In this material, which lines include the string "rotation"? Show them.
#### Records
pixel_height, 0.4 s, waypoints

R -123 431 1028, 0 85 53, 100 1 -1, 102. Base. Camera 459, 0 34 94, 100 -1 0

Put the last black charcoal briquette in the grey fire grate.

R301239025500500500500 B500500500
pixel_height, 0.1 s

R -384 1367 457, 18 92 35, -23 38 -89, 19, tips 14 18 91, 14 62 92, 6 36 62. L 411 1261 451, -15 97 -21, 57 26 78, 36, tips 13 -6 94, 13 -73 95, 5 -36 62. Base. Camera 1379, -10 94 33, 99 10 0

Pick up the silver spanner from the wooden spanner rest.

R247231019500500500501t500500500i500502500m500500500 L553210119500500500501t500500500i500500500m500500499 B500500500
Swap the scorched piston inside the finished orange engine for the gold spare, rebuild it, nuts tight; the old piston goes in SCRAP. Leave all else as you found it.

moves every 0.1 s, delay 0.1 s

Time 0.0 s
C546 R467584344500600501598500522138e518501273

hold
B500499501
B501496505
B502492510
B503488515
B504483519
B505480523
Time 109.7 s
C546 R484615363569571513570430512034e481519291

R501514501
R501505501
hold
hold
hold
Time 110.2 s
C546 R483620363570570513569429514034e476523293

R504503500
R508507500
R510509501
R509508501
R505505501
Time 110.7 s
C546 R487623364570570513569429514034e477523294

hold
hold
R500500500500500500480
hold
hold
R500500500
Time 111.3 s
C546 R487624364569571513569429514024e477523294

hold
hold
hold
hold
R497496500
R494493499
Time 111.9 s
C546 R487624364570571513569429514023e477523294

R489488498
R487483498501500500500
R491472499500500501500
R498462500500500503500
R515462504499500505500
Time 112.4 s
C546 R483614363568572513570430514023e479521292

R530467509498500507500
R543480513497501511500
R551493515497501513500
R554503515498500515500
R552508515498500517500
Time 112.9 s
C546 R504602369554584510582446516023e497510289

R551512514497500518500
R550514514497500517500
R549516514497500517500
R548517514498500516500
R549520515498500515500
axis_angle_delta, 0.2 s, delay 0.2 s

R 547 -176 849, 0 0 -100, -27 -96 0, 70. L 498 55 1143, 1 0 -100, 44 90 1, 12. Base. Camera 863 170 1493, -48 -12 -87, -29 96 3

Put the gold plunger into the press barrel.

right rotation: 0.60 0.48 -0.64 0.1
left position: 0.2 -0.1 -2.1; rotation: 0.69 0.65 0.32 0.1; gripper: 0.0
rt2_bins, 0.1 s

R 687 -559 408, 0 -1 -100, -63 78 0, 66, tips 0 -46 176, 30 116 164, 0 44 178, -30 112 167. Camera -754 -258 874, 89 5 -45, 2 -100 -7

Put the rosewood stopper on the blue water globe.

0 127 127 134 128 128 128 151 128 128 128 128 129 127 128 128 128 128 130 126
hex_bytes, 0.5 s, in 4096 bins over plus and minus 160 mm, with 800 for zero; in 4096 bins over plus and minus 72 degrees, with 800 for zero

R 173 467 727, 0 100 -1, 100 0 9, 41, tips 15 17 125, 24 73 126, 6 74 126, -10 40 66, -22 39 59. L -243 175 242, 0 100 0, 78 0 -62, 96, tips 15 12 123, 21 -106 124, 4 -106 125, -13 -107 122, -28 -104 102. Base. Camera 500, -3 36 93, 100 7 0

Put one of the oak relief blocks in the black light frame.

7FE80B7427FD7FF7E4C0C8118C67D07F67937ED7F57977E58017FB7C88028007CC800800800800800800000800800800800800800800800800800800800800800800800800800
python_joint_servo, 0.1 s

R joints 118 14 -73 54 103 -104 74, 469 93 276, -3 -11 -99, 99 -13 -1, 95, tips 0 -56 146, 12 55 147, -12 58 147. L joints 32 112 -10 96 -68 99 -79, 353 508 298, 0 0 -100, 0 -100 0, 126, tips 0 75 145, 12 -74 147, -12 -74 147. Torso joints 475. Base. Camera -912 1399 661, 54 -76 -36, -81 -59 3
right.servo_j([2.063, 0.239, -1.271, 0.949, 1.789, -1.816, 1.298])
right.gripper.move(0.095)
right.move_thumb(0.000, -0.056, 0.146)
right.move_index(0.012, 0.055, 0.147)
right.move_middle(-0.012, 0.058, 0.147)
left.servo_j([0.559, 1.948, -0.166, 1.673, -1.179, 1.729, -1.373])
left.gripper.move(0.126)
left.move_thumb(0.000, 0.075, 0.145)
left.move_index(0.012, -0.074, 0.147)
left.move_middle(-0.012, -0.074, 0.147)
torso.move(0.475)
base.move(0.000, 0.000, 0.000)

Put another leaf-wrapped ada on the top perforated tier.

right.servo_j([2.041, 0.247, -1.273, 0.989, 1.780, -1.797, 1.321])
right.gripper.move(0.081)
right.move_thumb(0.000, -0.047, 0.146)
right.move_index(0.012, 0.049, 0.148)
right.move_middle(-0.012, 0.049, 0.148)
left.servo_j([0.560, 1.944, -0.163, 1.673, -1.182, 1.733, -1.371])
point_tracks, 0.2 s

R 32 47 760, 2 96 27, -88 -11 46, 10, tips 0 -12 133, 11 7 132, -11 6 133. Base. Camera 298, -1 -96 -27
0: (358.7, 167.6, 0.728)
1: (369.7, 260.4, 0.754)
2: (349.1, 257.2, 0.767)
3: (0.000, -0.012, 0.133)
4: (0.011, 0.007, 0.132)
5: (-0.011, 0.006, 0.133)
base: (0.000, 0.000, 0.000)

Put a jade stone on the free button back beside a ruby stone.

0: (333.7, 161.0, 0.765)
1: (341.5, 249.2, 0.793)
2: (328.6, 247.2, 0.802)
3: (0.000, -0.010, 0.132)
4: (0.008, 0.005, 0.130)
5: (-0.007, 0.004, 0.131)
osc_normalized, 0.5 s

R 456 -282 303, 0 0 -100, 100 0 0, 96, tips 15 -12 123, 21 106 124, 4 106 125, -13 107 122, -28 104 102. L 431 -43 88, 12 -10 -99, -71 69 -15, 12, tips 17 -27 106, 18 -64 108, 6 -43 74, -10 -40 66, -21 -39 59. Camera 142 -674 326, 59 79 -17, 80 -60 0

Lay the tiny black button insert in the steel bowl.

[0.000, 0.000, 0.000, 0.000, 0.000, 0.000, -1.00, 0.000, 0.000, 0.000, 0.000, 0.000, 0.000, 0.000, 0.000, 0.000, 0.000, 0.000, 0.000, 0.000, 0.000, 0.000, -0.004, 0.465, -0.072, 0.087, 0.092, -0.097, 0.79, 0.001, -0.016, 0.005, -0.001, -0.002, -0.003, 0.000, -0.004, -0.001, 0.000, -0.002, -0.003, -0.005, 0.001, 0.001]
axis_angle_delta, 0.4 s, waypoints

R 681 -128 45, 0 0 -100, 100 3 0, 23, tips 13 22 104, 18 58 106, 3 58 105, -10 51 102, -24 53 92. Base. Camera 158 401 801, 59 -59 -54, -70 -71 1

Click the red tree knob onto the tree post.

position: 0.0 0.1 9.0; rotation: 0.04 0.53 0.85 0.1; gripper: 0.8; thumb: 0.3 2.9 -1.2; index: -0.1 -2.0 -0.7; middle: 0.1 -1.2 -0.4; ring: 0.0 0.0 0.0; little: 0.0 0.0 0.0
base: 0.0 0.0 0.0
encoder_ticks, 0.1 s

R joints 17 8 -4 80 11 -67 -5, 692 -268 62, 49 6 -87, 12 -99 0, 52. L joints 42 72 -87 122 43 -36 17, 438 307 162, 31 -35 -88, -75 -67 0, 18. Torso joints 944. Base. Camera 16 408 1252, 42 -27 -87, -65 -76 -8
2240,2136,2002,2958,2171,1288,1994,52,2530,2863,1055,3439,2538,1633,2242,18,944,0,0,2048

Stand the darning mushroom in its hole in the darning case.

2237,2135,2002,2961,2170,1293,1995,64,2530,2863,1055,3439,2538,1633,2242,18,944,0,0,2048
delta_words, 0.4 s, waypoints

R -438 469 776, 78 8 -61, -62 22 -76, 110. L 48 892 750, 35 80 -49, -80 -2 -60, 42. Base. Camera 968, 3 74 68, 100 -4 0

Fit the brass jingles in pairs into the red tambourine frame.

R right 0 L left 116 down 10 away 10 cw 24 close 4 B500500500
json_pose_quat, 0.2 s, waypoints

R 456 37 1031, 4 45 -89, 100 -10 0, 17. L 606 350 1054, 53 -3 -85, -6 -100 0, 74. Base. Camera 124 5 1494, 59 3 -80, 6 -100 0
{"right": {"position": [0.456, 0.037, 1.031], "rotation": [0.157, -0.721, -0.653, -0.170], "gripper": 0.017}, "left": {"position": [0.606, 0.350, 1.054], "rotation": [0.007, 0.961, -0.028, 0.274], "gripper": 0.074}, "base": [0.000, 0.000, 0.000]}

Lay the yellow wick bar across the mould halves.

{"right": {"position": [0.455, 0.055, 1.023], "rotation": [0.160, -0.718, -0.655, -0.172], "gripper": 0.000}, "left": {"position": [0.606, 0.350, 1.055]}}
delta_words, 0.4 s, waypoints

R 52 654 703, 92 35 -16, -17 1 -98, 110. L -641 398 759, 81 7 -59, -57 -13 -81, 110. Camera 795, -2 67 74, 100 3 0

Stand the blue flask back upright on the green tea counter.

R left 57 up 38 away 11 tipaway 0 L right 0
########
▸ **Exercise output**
right rotation: 0.60 0.48 -0.64 0.1
left position: 0.2 -0.1 -2.1; rotation: 0.69 0.65 0.32 0.1; gripper: 0.0
position: 0.0 0.1 9.0; rotation: 0.04 0.53 0.85 0.1; gripper: 0.8; thumb: 0.3 2.9 -1.2; index: -0.1 -2.0 -0.7; middle: 0.1 -1.2 -0.4; ring: 0.0 0.0 0.0; little: 0.0 0.0 0.0
{"right": {"position": [0.456, 0.037, 1.031], "rotation": [0.157, -0.721, -0.653, -0.170], "gripper": 0.017}, "left": {"position": [0.606, 0.350, 1.054], "rotation": [0.007, 0.961, -0.028, 0.274], "gripper": 0.074}, "base": [0.000, 0.000, 0.000]}
{"right": {"position": [0.455, 0.055, 1.023], "rotation": [0.160, -0.718, -0.655, -0.172], "gripper": 0.000}, "left": {"position": [0.606, 0.350, 1.055]}}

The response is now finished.